Alice M.
The Australian
people are angry with the Abbott government and the austerity budget. The harsh budget attacks people’s livelihoods
and delivers to the profiteering local and foreign big business corporations.
The
Abbott government has done the people a favour in openly exposing big
corporations and their peak representative bodies, the Business Council of
Australia and the Mining and Minerals Councils, as the real architects behind
the anti-people budget.
The
tiny handful comprising big business, banks, mining corporations and
multinational monopolies are the only ones to reap the benefits of this
country’s wealth. This is the monopoly capitalist and imperialist class rulers
in Australia who own and control Australia’s economy and parliament.
The
mass anger and desire to fight back the Abbot government and the budget is wide
and strong. It’s publicly expressed in
the grass roots March Australia and in unions’ rallies, the union delegates and
community meetings, newspapers flooded with letters and on radio talk back.
More
than 30,000 angry workers and community supporters took to the streets of
Melbourne (above) on Thursday June 16 in the “Bust the Budget” rally organised by the
Victorian Trades Hall Council.
In
Sydney hundreds of union delegates packed an angry meeting, calling for
immediate action by unions to “Bust the Budget”.
The
ruling class is sensing the growing public anger and the determination to
resist the attacks. Laws to ban protests
and jail the protestors are rushed in.
Queensland
and Victorian state governments are now joined by the Tasmanian government pushing
through anti-democratic laws that openly intimidate and suppress peoples’ struggles.
The
main target of these anti-democratic laws is the organised working class. When organised
and mobilised, armed with an independent working class agenda and programme for
a new society, working people collectively have the power to challenge the rule
of capital and big business.
The ruling
class of big business has its own class agenda that demands the economic burden
of imperialist and capitalist crisis is shifted on to the people. It instructs the capitalist state to crush
peoples’ resistance.
The
working class advances an independent people’s agenda that’s not tied to the
profiteering interests of capital and its lackeys in parliament.
An
independent working class agenda and immediate demands that extend beyond the
state and federal parliamentary elections will unite many diverse and large
sections of the people, from different walks of life. 90% of Australian people are under attack.
Workers,
city and rural communities, pensioners, small and medium farmers,
environmentalists, artists, scientists, professional workers and many small
businesses are all attacked by imperialism and monopoly capital.
The
lessons of the Your Rights @ Work are
Worth Fighting For campaign should serve as a reminder.
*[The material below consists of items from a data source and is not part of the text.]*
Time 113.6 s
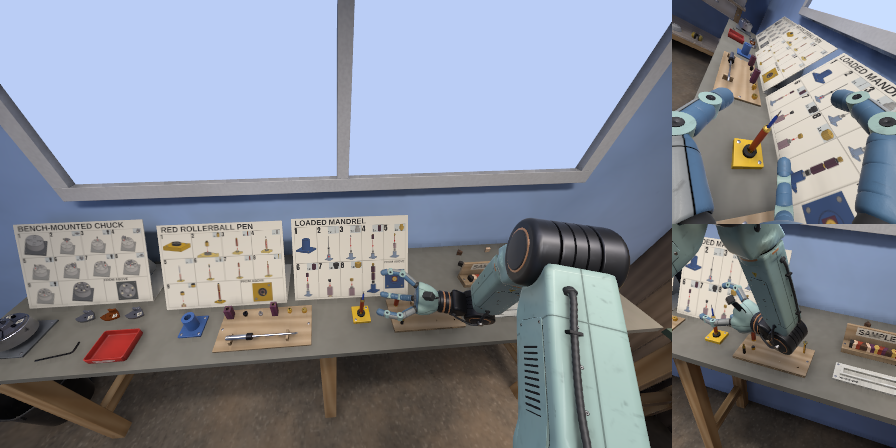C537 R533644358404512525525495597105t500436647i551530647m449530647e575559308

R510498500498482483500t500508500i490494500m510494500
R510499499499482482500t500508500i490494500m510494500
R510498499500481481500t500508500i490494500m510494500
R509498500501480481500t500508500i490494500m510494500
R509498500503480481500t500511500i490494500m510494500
In channelling this
entire broad grass roots, unions and communities campaign into parliamentary
elections, and then shutting it down once Labor was elected in 2007, has left
the working people weaker in fighting the present attacks.
The
unions and all working people would be in a stronger position today to resist
the attacks had the Your Rights @ Work
Are Worth Fighting For campaign not
been taken out of the hands of the people and dismantled.
This was
followed by the Labor government again hosing down the strong and wide public
support for the imposition of a 40% super profits tax on the multinational
mining corporations. The Rudd/Gillard
governments caved in to the demands of mining monopolies, and ended in a mini
coup.
This
budget is only a prelude to capital’s more severe attacks on the working
people.
People’s
demands for justice and fairness are being put forward around people’s needs
and livelihoods. Union and working
people’s rights to organise; people’s democratic rights to protest; free health
and education; decent community and welfare services, child care, affordable housing,
public transport, environment. Many will
unite around these core demands of the people.
Nationalising
the banks, mining corporations and other key sectors of the economy will enable
the realisation of these people’s needs, and a first step towards building an
independent Australian economy for the people.